TOKYO, July 28 Kyodo

Selected editorial excerpts from the Japanese press:

END RUN AROUND CIVILIAN CONTROL (The Japan Times, an English-language daily)

The Diet last week passed a revision of the Self-Defense Forces Law to identify actions Japan would take if faced with an imminent ballistic missile attack. This simplification of the command procedure for firing interceptor missiles, however, poses several questions, especially regarding the issue of civilian control. The introduction of missile defense itself also should be questioned.

Under existing law, in the event of a military attack from another country, the prime minister would order an SDF mobilization with approval from the Diet. In an emergency case, the prime minister could mobilize SDF units first, but would have to get ex post facto approval immediately from the Diet.

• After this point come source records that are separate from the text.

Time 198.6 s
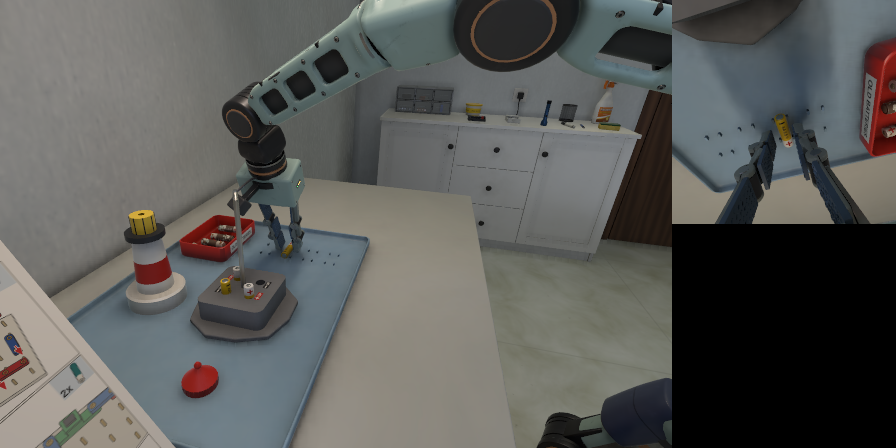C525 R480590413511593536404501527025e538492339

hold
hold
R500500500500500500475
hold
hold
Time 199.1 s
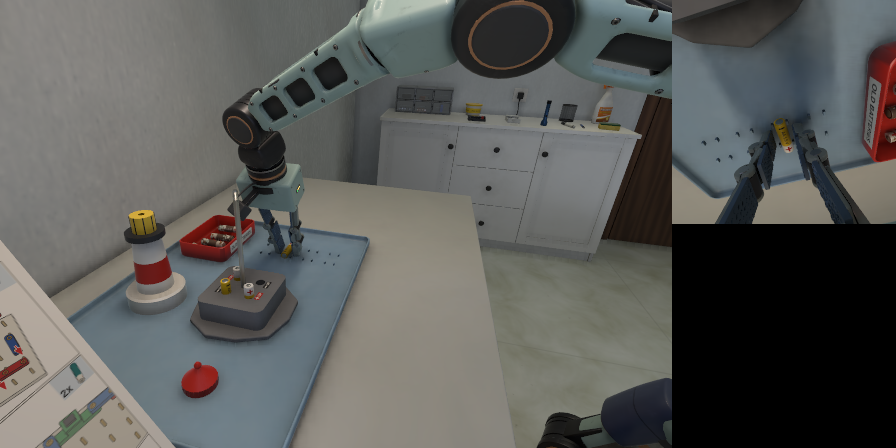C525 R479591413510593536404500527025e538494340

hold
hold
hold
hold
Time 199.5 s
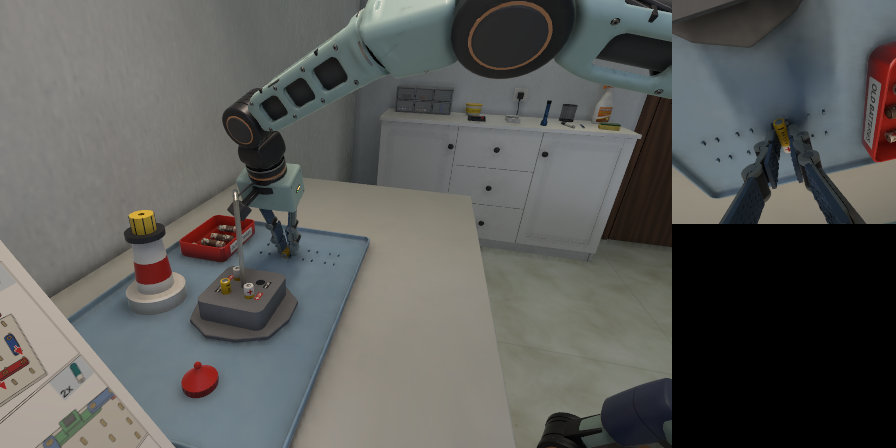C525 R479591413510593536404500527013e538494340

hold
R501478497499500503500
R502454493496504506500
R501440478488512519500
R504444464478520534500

Under the revision, the SDF could fire interceptor missiles without the prime minister's mobilization order. If another country indicated that it intended to launch a ballistic missile attack on Japan -- such as by fueling a missile launcher -- the Defense Agency chief would seek permission from the prime minister in a Cabinet meeting to deploy the missile shield. If there were no clear signs of an imminent attack but another country behaved in a manner that led Japan to be on high alert -- for example, by preparing for an apparent missile test that could turn into a real attack launch -- the defense chief would get permission from the prime minister to implement an emergency procedures manual with an expiration date for deploying the missile shield.

In both cases, the defense chief, after getting approval from the prime minister, would give an advance order to commanders to launch interceptor missiles if necessary. In the second case, the commanders would decide at their own discretion whether to launch. In either case, a launch of interceptor missiles would have to be reported to the Diet.

The revision of the law is primarily designed to counter moves by North Korea. Since a ballistic missile launched from there would reach Japan in about 10 minutes, a simplified interceptor launch procedure is essential. Yet the Diet was not provided with the emergency procedures manual for when there is a possibility but no clear signs that another country plans a missile launch. Thus the Diet could not determine how strict or loose the steps are in the manual -- a big problem from the viewpoint of civilian control.

Another problem is that, if interceptor missiles are fired, the government does not have to get ex post facto approval from the Diet; it only has to report the fact to the Diet. It must never be forgotten that ex post facto approval by the Diet is the last resort for civilian control.

(July 28)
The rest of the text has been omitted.